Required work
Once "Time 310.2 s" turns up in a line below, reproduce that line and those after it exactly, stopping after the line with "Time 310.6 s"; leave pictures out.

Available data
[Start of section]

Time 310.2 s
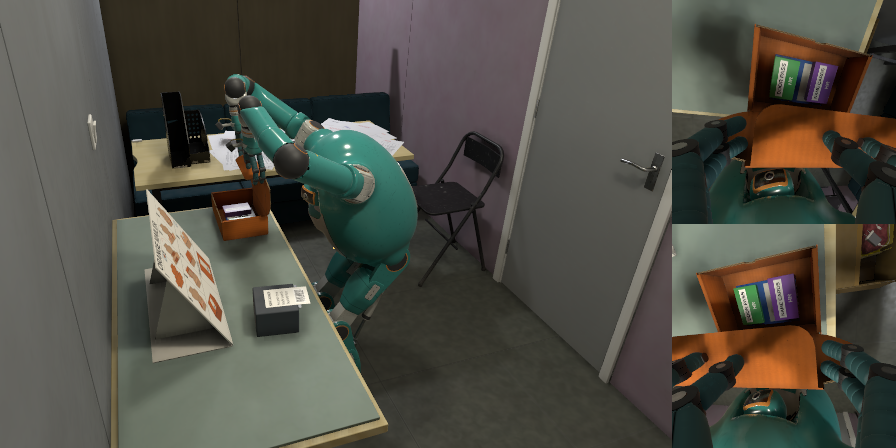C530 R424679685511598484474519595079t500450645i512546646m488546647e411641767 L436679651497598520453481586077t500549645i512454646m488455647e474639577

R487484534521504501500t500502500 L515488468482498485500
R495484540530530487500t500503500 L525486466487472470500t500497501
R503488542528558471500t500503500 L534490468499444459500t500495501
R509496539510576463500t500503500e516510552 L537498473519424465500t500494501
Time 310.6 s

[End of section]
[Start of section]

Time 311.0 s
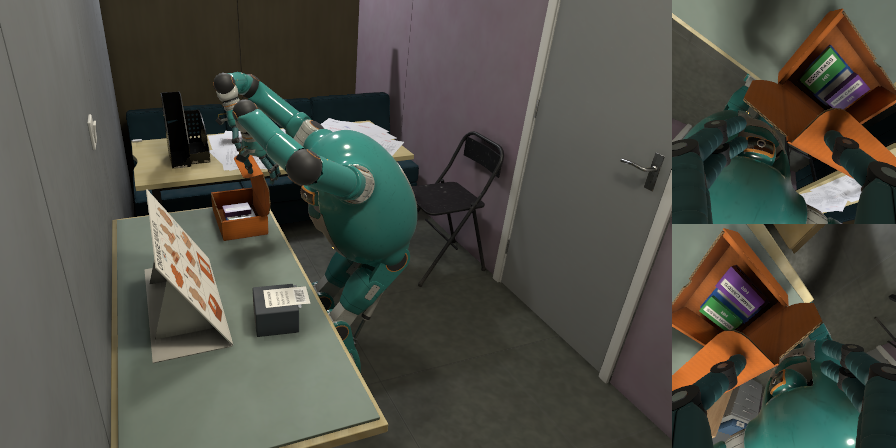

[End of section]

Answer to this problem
Time 310.2 s
C530 R424679685511598484474519595079t500450645i512546646m488546647e411641767 L436679651497598520453481586077t500549645i512454646m488455647e474639577

R487484534521504501500t500502500 L515488468482498485500
R495484540530530487500t500503500 L525486466487472470500t500497501
R503488542528558471500t500503500 L534490468499444459500t500495501
R509496539510576463500t500503500e516510552 L537498473519424465500t500494501
Time 310.6 s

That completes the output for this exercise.